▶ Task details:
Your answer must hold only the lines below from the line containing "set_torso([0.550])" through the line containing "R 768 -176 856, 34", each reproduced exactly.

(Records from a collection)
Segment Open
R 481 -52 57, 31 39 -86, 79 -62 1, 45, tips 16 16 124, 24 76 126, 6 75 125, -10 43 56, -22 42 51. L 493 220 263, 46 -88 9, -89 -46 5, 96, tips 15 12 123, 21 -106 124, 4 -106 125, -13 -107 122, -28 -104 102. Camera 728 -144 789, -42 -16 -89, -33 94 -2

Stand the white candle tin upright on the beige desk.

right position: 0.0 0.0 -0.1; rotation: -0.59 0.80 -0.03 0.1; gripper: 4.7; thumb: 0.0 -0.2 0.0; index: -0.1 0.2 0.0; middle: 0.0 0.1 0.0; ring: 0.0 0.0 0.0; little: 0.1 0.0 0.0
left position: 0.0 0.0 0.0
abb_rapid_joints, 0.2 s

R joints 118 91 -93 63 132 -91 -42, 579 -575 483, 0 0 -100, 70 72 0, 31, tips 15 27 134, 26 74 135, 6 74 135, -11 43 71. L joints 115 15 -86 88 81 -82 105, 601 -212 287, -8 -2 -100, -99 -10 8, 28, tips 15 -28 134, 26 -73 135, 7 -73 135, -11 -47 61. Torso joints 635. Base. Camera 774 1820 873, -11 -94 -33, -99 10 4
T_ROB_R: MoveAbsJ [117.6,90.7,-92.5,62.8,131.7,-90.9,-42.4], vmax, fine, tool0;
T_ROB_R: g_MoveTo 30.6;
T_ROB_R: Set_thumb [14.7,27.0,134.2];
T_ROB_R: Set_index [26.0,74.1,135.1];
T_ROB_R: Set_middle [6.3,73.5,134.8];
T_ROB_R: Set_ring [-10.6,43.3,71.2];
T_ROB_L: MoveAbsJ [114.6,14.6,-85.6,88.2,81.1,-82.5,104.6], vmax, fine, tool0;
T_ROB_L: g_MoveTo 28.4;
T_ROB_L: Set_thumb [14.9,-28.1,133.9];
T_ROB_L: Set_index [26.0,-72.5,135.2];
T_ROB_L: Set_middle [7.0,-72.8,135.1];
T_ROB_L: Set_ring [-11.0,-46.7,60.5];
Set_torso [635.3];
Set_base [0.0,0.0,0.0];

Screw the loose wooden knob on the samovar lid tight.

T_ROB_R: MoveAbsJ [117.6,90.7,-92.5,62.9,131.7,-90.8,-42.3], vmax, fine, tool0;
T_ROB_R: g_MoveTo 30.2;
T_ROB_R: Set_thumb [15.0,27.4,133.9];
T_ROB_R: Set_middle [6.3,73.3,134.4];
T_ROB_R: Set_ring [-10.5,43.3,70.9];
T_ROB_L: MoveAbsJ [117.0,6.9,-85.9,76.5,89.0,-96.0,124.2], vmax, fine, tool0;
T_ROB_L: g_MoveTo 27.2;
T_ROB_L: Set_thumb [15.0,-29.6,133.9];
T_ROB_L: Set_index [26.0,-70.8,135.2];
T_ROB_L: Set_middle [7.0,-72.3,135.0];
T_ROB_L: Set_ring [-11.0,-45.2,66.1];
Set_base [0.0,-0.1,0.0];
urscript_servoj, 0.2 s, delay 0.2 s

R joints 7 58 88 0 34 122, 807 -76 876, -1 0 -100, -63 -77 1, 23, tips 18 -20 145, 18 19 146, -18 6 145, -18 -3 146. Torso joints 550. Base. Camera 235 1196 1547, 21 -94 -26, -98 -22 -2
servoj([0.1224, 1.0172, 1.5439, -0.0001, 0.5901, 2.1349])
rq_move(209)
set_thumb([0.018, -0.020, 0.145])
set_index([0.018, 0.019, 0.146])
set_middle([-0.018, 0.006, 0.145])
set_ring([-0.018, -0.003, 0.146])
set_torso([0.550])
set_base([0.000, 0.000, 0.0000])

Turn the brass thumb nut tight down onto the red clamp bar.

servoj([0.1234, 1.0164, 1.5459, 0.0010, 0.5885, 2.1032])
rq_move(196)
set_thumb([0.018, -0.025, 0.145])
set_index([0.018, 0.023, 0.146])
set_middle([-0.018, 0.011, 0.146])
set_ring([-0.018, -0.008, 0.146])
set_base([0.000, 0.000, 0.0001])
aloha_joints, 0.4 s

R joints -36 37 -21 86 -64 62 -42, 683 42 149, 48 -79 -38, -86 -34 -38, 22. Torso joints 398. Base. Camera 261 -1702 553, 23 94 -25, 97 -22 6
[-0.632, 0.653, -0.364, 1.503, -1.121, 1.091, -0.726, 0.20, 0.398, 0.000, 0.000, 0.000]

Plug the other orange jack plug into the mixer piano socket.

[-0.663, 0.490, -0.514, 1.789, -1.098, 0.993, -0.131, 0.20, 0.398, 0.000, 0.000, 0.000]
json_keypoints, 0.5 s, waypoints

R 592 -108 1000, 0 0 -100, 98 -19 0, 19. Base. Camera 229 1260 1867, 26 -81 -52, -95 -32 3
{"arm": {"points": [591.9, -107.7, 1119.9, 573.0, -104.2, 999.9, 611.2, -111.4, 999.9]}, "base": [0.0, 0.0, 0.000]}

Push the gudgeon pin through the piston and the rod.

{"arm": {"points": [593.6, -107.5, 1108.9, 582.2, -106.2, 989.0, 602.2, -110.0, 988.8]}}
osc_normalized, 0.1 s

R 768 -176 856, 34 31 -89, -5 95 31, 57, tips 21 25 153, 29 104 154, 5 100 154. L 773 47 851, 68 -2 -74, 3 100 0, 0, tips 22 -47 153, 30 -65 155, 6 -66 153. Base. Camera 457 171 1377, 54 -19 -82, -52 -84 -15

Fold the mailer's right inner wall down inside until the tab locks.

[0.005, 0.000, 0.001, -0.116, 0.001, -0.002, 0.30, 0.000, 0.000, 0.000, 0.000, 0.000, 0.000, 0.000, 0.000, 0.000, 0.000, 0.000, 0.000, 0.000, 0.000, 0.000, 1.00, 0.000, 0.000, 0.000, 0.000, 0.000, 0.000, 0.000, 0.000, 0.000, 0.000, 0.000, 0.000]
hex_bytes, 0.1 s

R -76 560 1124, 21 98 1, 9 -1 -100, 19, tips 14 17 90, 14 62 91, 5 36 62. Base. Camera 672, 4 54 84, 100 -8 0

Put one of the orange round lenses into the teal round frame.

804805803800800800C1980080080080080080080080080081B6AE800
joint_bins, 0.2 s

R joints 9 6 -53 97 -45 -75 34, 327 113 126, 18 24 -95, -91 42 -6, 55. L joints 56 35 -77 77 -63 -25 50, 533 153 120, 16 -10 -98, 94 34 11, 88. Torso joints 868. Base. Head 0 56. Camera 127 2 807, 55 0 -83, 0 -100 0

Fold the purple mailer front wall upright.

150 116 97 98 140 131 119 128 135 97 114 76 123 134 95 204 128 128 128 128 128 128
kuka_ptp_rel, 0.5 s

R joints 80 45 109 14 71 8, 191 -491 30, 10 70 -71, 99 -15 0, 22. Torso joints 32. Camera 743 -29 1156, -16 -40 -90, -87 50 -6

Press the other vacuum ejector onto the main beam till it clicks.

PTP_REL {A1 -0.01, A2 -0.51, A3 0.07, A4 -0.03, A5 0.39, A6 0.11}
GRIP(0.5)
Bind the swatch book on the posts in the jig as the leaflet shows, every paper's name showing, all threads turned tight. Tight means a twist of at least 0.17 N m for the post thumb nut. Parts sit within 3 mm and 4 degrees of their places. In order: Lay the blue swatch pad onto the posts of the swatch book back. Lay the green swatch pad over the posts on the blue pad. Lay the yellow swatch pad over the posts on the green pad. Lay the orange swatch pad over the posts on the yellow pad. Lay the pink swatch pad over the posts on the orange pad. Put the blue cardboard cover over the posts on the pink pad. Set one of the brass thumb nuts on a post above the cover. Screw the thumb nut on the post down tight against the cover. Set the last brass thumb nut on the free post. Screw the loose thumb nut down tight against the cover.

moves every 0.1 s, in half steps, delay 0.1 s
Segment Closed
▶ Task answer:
set_torso([0.550])
set_base([0.000, 0.000, 0.0000])

Turn the brass thumb nut tight down onto the red clamp bar.

servoj([0.1234, 1.0164, 1.5459, 0.0010, 0.5885, 2.1032])
rq_move(196)
set_thumb([0.018, -0.025, 0.145])
set_index([0.018, 0.023, 0.146])
set_middle([-0.018, 0.011, 0.146])
set_ring([-0.018, -0.008, 0.146])
set_base([0.000, 0.000, 0.0001])
aloha_joints, 0.4 s

R joints -36 37 -21 86 -64 62 -42, 683 42 149, 48 -79 -38, -86 -34 -38, 22. Torso joints 398. Base. Camera 261 -1702 553, 23 94 -25, 97 -22 6
[-0.632, 0.653, -0.364, 1.503, -1.121, 1.091, -0.726, 0.20, 0.398, 0.000, 0.000, 0.000]

Plug the other orange jack plug into the mixer piano socket.

[-0.663, 0.490, -0.514, 1.789, -1.098, 0.993, -0.131, 0.20, 0.398, 0.000, 0.000, 0.000]
json_keypoints, 0.5 s, waypoints

R 592 -108 1000, 0 0 -100, 98 -19 0, 19. Base. Camera 229 1260 1867, 26 -81 -52, -95 -32 3
{"arm": {"points": [591.9, -107.7, 1119.9, 573.0, -104.2, 999.9, 611.2, -111.4, 999.9]}, "base": [0.0, 0.0, 0.000]}

Push the gudgeon pin through the piston and the rod.

{"arm": {"points": [593.6, -107.5, 1108.9, 582.2, -106.2, 989.0, 602.2, -110.0, 988.8]}}
osc_normalized, 0.1 s

R 768 -176 856, 34 31 -89, -5 95 31, 57, tips 21 25 153, 29 104 154, 5 100 154. L 773 47 851, 68 -2 -74, 3 100 0, 0, tips 22 -47 153, 30 -65 155, 6 -66 153. Base. Camera 457 171 1377, 54 -19 -82, -52 -84 -15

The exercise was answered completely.